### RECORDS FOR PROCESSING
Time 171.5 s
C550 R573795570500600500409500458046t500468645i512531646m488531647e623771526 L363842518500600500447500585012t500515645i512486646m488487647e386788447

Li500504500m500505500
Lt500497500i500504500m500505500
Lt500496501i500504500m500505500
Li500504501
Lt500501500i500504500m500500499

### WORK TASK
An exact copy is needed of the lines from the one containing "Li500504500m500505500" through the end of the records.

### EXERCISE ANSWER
Li500504500m500505500
Lt500497500i500504500m500505500
Lt500496501i500504500m500505500
Li500504501
Lt500501500i500504500m500500499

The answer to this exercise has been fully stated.